Two config files, two different scopes — worth understanding before you have more than one project:

  • ~/.raba/config.toml (global, machine-wide) — your default server (set by raba login --server <url>) and cached project secrets.
  • .raba.toml (local, one per project directory) — that project's name, protocol, local port, team, subdomain, and domain. Written automatically the first time you run raba http/tcp/udp in a directory, so a later raba connect there doesn't need any flags repeated.

The server is only ever global — there's no per-project server. raba login --server https://X makes every subsequent command, from any directory, target server X, until you login again with a different one. http/tcp/udp accept their own --server flag to override the global default for that one invocation, but connect/team/stats don't — they always use whatever the current global default is, with no per-command override at all. If you're working across two different raba instances at once, that means switching your global default (raba login --server ...) is the only way to point connect/team/stats at a different one; there's no persisted "this directory always uses server Y" setting the way there is for team/subdomain.
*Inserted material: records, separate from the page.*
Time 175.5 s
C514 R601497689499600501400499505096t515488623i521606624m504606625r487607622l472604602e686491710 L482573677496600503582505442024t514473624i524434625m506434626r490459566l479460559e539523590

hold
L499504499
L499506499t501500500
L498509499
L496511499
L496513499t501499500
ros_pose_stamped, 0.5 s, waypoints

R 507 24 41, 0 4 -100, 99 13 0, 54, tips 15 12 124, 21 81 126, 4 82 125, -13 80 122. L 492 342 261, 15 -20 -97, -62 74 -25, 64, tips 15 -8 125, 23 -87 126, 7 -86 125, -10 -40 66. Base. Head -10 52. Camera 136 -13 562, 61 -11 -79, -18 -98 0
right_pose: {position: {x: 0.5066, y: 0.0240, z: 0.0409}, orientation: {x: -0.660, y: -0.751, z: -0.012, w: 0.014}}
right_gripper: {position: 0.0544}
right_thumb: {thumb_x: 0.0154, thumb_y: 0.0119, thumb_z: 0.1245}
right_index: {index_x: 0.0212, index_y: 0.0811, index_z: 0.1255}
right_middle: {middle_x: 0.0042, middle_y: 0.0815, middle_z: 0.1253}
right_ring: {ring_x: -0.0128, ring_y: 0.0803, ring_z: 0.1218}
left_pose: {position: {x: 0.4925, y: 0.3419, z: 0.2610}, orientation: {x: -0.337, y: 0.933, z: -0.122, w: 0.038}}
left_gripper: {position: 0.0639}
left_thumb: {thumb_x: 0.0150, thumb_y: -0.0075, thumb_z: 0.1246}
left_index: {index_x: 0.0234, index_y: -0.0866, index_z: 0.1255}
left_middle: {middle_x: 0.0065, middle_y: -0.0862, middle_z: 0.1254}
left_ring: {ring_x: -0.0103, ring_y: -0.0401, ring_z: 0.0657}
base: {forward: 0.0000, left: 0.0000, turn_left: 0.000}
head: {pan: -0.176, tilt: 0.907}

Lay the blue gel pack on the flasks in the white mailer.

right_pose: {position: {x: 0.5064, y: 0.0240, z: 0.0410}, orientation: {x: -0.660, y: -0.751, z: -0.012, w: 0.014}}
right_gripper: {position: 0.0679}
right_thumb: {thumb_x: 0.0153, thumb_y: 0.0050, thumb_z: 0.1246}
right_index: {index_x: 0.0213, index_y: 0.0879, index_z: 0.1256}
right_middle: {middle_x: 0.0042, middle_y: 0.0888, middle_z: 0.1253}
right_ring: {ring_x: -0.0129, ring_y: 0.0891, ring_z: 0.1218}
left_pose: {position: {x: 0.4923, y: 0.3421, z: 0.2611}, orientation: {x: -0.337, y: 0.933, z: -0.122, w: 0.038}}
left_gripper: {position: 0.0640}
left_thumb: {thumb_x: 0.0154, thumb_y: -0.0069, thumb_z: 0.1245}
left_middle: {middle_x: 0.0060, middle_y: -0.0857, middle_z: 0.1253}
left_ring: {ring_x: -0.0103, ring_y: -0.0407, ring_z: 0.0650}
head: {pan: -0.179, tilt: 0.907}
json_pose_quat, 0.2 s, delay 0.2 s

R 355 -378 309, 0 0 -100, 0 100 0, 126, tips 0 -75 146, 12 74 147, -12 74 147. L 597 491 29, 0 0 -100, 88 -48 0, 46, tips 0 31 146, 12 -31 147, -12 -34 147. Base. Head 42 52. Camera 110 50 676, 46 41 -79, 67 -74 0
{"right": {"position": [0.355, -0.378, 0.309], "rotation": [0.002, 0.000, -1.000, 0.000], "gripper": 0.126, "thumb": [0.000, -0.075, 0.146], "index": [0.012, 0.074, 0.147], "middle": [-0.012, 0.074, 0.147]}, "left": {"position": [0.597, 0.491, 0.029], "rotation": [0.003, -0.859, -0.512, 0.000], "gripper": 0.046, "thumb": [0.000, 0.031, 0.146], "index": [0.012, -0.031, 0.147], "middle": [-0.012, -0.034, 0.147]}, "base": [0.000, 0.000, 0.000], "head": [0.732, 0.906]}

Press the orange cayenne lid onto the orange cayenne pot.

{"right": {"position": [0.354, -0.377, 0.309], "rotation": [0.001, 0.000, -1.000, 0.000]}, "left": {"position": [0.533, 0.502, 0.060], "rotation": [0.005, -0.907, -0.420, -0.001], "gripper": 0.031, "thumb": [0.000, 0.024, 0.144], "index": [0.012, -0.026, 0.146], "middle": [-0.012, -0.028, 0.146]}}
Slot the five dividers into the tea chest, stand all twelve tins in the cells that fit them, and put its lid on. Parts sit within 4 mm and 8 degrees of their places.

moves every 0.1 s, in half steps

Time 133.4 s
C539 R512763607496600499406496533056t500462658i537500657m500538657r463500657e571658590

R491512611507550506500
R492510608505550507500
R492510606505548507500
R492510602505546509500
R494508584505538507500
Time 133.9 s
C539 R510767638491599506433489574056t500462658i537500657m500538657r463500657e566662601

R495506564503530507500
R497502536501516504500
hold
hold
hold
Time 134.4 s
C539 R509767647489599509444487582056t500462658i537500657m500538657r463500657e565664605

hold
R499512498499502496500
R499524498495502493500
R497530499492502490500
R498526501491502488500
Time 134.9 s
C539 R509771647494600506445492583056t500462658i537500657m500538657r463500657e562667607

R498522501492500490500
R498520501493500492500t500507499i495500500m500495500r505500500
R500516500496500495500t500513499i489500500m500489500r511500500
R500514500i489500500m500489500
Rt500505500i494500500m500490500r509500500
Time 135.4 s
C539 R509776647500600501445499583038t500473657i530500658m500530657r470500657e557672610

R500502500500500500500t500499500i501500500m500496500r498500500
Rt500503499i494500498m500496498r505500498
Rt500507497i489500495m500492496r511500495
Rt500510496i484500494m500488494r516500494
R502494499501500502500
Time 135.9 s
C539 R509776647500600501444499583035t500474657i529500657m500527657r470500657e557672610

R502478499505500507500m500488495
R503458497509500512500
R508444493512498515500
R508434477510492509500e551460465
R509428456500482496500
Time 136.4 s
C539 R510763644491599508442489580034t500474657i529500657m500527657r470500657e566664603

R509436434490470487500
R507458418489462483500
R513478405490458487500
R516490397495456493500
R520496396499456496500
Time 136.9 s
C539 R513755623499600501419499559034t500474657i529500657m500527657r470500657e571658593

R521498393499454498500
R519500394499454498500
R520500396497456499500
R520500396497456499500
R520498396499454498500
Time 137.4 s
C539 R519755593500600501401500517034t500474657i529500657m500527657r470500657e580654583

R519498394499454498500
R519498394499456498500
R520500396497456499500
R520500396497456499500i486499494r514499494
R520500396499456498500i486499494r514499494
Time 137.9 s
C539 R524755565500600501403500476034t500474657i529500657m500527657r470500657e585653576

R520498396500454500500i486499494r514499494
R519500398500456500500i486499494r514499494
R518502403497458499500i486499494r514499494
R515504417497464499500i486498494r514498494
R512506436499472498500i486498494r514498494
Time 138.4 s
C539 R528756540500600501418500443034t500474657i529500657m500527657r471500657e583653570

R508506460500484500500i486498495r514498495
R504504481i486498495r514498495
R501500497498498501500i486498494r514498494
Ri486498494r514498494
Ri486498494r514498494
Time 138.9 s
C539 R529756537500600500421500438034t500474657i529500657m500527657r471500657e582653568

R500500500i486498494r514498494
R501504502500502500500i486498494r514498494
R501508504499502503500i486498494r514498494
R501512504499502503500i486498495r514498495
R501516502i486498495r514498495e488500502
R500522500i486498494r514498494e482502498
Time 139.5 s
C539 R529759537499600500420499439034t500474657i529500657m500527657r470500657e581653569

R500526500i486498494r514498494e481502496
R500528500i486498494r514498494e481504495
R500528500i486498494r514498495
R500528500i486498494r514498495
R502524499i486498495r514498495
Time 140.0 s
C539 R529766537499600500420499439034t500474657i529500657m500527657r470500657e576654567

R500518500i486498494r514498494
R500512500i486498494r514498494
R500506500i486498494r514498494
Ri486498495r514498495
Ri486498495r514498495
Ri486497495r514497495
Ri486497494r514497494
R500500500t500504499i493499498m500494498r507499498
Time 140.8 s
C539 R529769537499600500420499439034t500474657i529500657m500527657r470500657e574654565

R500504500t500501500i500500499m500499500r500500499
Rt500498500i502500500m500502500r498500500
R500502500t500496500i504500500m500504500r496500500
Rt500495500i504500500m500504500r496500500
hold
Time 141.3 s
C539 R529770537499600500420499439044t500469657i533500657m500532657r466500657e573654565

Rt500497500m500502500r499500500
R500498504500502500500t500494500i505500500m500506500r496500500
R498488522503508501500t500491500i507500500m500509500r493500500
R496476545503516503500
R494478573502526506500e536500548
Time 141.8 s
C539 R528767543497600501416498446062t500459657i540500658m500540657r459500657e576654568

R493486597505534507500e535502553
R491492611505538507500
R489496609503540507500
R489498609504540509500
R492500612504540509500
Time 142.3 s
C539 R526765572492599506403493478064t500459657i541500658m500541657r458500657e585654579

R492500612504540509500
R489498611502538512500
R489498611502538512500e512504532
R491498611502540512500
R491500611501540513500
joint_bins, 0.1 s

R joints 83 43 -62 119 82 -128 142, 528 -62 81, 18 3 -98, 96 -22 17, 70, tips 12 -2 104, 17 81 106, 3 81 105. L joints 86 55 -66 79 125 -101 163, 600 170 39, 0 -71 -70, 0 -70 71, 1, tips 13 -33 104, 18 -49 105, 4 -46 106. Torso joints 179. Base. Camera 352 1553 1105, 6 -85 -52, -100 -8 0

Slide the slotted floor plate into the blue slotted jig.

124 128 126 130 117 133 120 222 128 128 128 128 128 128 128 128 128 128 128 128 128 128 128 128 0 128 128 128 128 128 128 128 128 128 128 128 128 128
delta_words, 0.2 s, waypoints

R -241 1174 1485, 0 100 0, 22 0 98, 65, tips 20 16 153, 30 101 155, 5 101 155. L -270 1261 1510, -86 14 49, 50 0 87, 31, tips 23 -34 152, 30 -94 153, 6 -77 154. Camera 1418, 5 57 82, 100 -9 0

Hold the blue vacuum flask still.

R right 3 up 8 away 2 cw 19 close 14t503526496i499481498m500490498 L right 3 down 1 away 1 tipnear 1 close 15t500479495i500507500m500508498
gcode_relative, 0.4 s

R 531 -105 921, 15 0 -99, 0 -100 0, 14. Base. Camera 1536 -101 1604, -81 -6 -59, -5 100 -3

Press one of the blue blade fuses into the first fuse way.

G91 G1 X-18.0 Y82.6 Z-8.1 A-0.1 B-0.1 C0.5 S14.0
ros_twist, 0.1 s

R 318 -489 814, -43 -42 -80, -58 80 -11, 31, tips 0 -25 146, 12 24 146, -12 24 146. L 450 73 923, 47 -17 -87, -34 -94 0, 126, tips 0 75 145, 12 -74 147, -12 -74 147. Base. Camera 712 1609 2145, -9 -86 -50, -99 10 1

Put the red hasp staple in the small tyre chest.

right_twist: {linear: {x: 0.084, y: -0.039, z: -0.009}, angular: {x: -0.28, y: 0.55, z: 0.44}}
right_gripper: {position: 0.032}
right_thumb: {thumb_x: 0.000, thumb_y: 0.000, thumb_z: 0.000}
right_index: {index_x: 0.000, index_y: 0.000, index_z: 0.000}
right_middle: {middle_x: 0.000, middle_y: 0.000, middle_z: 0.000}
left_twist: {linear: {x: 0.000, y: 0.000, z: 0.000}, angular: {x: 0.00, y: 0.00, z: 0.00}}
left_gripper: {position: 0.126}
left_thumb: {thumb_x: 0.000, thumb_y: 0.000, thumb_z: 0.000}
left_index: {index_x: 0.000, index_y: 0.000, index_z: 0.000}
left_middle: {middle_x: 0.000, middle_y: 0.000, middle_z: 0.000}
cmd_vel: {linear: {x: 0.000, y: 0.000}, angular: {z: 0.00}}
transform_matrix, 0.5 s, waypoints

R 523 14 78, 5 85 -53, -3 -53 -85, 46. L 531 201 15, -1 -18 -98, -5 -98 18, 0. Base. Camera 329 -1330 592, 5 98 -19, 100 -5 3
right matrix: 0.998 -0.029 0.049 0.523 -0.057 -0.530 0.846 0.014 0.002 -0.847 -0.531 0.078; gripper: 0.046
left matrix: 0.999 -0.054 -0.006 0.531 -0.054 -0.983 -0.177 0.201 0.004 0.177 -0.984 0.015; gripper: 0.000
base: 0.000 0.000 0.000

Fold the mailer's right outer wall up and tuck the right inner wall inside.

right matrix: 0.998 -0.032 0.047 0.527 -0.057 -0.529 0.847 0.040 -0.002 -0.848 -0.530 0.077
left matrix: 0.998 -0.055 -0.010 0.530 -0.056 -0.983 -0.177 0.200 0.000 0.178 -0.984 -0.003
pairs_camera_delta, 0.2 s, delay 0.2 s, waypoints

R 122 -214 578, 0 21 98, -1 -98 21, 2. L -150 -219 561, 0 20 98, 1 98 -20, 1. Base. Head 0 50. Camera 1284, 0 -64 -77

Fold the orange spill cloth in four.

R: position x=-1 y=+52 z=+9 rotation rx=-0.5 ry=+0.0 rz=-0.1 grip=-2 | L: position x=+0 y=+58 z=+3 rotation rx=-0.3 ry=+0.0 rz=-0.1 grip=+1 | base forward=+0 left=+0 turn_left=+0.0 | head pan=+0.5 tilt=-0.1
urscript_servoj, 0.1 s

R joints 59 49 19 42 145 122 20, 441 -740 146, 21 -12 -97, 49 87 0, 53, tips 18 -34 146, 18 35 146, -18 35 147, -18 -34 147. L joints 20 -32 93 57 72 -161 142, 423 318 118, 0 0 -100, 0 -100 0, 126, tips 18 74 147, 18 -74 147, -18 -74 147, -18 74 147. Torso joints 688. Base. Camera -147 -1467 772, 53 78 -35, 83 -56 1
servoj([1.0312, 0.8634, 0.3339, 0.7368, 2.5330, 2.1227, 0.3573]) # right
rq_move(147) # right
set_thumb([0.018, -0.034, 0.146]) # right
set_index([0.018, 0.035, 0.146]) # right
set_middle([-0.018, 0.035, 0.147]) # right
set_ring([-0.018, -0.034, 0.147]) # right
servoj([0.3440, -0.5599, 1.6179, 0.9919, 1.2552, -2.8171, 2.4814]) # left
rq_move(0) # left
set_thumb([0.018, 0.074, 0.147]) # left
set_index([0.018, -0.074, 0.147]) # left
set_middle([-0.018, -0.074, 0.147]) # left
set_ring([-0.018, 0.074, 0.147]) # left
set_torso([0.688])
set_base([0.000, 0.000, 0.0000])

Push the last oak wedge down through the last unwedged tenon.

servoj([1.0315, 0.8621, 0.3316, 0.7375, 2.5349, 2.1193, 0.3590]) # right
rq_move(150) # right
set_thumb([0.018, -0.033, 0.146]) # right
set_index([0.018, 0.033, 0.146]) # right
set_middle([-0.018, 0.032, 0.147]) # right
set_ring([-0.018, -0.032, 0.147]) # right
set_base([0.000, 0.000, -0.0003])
You can only be meaningfully logged in to one server at a time. ~/.raba/credentials holds one PAT — not one per server — so raba login --server A followed later by raba login --server B doesn't add a second login, it overwrites both the saved PAT and the default server with B's. Server A's PAT is no longer saved locally at that point (it's still valid server-side until revoked, you just don't have it on disk anymore). Passing --server A to raba http after that won't help — it changes which server the command talks to, not which credential it authenticates with, so it'll try (and fail) to use B's PAT against A's API. To go back to A, raba login --server A again.

Auth

raba login

raba login --server https://your-domain.example

Prompts for your dashboard email/password, then stores a Personal Access Token (PAT) locally at ~/.raba/credentials. Every other command that talks to the server (creating projects, team, stats) uses this PAT — it's separate from the opaque per-project secret used for the actual tunnel connection, and neither can substitute for the other.

raba logout

Clears the locally stored PAT. Doesn't revoke it server-side — do that from the dashboard if the token may have leaked.

Tunneling

raba http <port>

raba http 3000
raba http 3000 --name my-app
raba http 3000 --subdomain myapp
raba http 3000 --team acme-inc
raba http 3000 --domain tunnel.acme.com

Exposes a local HTTP server. If the project doesn't exist yet, it's created automatically — --subdomain, if omitted, gets a fun auto-generated name (brave-otter-42-style) rather than anything derived from your current directory. --team/--domain pick which team the project belongs to; omit both and it defaults to your oldest team membership.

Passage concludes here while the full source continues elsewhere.